This page provides a basic introduction to using the HECToR GPGPU testbed system. It includes hardware details; information on the software on the system; compiling code and running jobs.

HECToR GPGPU Testbed

The HECToR GPGPU testbed machine has been provided for researchers to test their scientific codes and problems on a modern GPGPU-accelerated system.

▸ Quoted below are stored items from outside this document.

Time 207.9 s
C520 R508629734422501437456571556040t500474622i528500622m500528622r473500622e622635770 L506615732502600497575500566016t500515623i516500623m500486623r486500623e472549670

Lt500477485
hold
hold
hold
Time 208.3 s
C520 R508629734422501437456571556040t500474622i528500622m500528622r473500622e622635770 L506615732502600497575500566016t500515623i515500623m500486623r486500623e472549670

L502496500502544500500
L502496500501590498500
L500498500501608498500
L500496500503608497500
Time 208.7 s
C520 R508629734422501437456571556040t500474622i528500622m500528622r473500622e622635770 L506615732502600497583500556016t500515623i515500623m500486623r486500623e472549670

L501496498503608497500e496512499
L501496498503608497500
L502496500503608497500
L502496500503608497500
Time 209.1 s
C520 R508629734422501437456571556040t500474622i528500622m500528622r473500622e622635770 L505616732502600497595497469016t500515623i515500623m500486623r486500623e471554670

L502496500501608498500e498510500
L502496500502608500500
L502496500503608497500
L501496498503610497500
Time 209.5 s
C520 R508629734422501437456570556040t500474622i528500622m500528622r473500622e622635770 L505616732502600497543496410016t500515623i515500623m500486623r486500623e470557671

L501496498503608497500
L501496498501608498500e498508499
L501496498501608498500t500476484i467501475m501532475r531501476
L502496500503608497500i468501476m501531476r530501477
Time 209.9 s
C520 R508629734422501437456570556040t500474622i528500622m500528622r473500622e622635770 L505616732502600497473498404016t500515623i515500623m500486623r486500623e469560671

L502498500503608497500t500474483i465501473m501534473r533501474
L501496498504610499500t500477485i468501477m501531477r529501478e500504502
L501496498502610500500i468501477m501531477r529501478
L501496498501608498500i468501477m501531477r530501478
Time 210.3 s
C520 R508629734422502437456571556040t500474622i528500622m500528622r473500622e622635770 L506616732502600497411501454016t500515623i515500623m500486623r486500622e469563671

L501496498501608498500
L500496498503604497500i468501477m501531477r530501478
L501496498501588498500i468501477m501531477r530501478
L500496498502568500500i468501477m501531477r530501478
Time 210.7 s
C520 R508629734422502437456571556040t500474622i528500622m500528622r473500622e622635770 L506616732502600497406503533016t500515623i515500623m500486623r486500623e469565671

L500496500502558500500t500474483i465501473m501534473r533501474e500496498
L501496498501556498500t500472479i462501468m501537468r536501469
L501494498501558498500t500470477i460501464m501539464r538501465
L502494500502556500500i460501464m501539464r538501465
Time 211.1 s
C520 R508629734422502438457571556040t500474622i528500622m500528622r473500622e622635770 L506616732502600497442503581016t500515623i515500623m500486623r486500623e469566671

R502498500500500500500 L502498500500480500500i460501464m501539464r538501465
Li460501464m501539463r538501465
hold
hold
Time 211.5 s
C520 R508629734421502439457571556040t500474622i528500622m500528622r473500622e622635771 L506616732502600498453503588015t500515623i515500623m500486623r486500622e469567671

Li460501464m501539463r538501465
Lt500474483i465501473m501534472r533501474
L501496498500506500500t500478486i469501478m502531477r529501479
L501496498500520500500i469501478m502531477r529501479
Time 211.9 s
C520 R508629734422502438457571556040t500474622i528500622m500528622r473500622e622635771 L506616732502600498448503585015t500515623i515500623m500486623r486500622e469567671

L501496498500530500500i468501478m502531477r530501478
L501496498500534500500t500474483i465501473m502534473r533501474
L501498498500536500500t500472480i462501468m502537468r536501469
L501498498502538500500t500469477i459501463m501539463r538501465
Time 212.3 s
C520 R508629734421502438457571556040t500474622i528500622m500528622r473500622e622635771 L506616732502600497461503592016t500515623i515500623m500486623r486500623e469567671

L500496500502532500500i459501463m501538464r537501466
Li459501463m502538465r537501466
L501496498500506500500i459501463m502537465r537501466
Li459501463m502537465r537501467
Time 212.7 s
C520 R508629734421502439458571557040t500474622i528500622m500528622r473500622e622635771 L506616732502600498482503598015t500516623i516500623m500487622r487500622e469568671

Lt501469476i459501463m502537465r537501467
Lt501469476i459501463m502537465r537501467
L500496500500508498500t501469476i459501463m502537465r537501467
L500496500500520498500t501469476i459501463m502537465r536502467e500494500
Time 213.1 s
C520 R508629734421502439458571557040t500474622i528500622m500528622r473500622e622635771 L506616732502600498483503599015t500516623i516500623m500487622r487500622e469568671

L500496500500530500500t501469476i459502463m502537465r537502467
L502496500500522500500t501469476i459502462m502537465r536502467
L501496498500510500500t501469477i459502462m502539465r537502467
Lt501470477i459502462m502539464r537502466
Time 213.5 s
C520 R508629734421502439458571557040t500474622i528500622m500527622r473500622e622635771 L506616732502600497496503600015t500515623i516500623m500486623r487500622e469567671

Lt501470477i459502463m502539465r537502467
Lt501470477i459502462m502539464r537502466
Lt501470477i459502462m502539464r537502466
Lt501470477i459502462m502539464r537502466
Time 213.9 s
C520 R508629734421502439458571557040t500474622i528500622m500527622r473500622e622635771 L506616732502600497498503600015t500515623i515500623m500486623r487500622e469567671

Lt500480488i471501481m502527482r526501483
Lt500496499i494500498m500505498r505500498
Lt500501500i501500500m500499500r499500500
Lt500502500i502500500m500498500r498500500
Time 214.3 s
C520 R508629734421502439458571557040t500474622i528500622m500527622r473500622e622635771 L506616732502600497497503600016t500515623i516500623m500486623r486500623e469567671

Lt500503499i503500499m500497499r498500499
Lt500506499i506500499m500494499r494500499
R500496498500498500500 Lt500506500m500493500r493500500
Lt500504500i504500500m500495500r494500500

Accessing the GPGPU Machine

Once you have successfully applied for an account on the testbed via SAFE, you can access the frontend node via a SSH connection to:

<username>@gpu.hector.ac.uk

Note : Your GPU password is not synchronised with your HECToR password

Hardware Details

Frontend node

The frontend node has a single quad-core Intel Xeon 1.87GHz cpu (E5502) and a single NVidia C2050 GPU card. Please note that the GPU card on the frontend is for debugging only - please do not run large production runs on the frontend node.

Compute nodes

Currently the testbed machine has four compute nodes connected by Quad-band Infiniband interconnects. All of the compute nodes have a single quad-core Intel Xeon 2.4GHz CPU (E5620) and 32 GB of main memory. Three of the compute nodes (gpu1, gpu2, gpu3) have 4 NVidia Fermi GPGPU cards installed and the remaining compute node (gpu4) has 2 AMD FirePro GPGPU cards installed. The layout is summarised in the table below.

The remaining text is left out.